High-Security LEED Silver

SALINAS, Calif. — The greening of corrections in California continues with a new $20 million mental health facility in Salinas, the first new state prison building to achieve LEED Silver certification.
 
The USGBC awarded LEED Silver certification to the 36,000-square-foot mental health treatment facility in recognition of a range of sustainability strategies and cost-saving measures, which are projected to cut water use in half and reduce energy consumption by one-third, officials say.
 
The Department of Corrections and Rehabilitation opened the treatment facility at the Salinas Valley State Prison campus in April 2009. It has 64 beds arranged in four 16-cell units and delivers more than 31,000 square feet of housing space.
 
The facility earned 33 points under LEED’s New Construction v2.1 rating system.
 
“CDCR has shown leadership in conserving energy on a grand scale, through reducing electricity usage to saving water,” says department Secretary Matthew Cate.
 
Gov. Arnold Schwarzenegger’s Executive Order S-20-04 mandates a sustainable approach for the design, construction and operation of all new state-owned buildings, requiring a minimum of basic LEED certification.
 
The SVSP campus has two 270-bed units and two 180-bed units that house minimum- to maximum-security inmates, a 100-cell standalone administrative segregation unit and a correctional treatment center.
 
The campus also accommodates special-needs inmates under the department’s Disability Placement Program and the Salinas Valley Psychiatric Program, a division of the Department of Mental Health with a stand-alone housing unit and two retrofitted 180-bed housing units within the secured perimeter.
 
The new treatment facility came in almost $100,000 under budget and will use an estimated 37 percent less energy than comparable buildings not designed to LEED standards. Low-flow fixtures will help the facility consume 56 percent less potable water, which is of particular value considering the area’s arid climate.
 
A vacuum sewer system — another first for the state prison system — is projected to reduce sewage throughput by an estimated 70 percent compared to baseline consumption for a similarly sized conventional facility, officials say.
 
Reducing the amount of wastewater negated the need for the city to upgrade the municipal wastewater treatment plant, which was already operating at capacity.

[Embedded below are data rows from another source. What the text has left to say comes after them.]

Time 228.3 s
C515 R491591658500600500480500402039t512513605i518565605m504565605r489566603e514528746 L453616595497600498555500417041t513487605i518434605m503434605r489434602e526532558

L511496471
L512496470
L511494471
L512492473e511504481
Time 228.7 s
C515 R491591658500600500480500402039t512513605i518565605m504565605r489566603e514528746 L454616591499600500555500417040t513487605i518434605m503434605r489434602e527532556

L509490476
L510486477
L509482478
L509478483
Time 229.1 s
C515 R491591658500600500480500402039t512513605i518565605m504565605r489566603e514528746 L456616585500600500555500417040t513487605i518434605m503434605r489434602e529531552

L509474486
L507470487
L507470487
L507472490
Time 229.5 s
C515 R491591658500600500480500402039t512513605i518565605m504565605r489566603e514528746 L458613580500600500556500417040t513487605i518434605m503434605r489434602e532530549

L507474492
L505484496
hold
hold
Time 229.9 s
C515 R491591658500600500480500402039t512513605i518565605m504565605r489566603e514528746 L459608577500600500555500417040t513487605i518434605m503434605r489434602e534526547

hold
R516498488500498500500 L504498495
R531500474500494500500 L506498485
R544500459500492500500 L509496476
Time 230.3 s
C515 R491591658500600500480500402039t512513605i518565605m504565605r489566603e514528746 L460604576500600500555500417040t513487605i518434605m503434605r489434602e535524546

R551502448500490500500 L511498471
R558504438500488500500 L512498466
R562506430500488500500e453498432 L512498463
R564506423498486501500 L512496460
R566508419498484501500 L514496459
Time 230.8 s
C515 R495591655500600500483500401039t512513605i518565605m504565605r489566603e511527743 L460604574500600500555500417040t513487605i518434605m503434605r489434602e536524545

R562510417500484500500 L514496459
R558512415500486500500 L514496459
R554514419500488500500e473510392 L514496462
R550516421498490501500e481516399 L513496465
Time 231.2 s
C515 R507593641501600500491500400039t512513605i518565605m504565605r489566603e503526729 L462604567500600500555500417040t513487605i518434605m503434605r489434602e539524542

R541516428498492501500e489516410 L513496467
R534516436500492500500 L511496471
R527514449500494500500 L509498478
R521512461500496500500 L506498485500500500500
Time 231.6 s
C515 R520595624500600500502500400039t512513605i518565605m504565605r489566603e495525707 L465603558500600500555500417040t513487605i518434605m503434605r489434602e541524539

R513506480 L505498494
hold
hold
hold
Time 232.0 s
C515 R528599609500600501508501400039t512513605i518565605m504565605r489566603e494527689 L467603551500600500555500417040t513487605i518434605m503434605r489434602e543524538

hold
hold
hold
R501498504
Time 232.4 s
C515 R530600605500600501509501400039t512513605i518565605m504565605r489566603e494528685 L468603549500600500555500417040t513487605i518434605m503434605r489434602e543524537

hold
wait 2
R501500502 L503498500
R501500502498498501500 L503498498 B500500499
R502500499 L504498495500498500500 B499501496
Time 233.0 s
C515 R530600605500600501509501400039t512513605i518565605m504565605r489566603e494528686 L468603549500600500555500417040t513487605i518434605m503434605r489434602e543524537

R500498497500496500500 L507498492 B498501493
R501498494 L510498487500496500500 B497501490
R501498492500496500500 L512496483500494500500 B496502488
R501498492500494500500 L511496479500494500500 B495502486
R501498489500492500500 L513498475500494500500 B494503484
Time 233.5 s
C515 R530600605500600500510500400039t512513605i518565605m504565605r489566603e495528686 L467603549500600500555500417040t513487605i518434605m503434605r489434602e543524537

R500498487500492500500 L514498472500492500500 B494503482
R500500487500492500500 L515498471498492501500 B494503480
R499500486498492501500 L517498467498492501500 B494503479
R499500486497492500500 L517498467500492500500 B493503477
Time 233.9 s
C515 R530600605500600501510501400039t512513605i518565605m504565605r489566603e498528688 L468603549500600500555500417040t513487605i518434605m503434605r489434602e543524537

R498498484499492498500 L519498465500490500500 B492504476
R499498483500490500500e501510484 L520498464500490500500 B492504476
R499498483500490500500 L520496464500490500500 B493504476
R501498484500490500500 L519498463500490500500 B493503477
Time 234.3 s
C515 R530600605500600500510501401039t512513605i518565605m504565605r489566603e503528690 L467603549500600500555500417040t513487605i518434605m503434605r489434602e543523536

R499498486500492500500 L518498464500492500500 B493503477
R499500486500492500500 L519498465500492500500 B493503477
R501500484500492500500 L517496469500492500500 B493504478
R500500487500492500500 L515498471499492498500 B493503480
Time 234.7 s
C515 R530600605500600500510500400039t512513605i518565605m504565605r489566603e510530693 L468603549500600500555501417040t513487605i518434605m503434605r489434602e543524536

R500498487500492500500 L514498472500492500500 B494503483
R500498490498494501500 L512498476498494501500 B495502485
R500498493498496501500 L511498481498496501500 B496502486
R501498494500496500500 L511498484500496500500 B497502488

The project team also implemented a comprehensive recycling program that diverted 92 percent of construction waste (868,000 tons) from landfills, according to reports.
 
In addition to program management services, Kitchell CEM provided design review, value engineering and cost-estimating services.
 
“We are very proud to have met the challenge of successfully leading the design of CDCR’s first LEED facility,” says George Dyckes, Kitchell deputy program manager. “We set the standard for this and future CDCR projects by reducing water usage by half and energy usage by a third.”
 
The project team included Kitchell CEM, Nacht & Lewis Architects and general contractor Roebbelen Contracting Inc. Mechanical and electrical engineering services were provided by Capital Engineering and CB Engineering, respectively.
 
Green Building Services assisted the project team with establishing the sustainability objectives and the LEED certification process, which is the nationally accepted benchmark for the design, construction and operation of high-performance green buildings.
 
Prospective LEED-certified projects are evaluated across five key performance categories — sustainable site development, water savings, energy efficiency, materials selection and indoor environmental quality — for environmental and human impacts.
 
The project team reviewed and evaluated the sustainable design features that could be achieved based on feasibility and cost, documenting the incremental cost of LEED certification to create an data source for future projects.
 
“We developed a spreadsheet to track the cost of each LEED credit that we considered pursuing,” Dyckes says.
 
For example, stakeholders considered a rainwater collection system as one possible means of reducing water usage and waste. However, a simple cost-benefit analysis deemed the estimated $1 million installation in pursuit of one LEED credit was not cost effective, officials say. In contrast, the projected $300,000 installation of an overhead vacuum plumbing system, which can reduce overall water usage by up to 50 percent, was judged a cost-effective way to gain four LEED credits.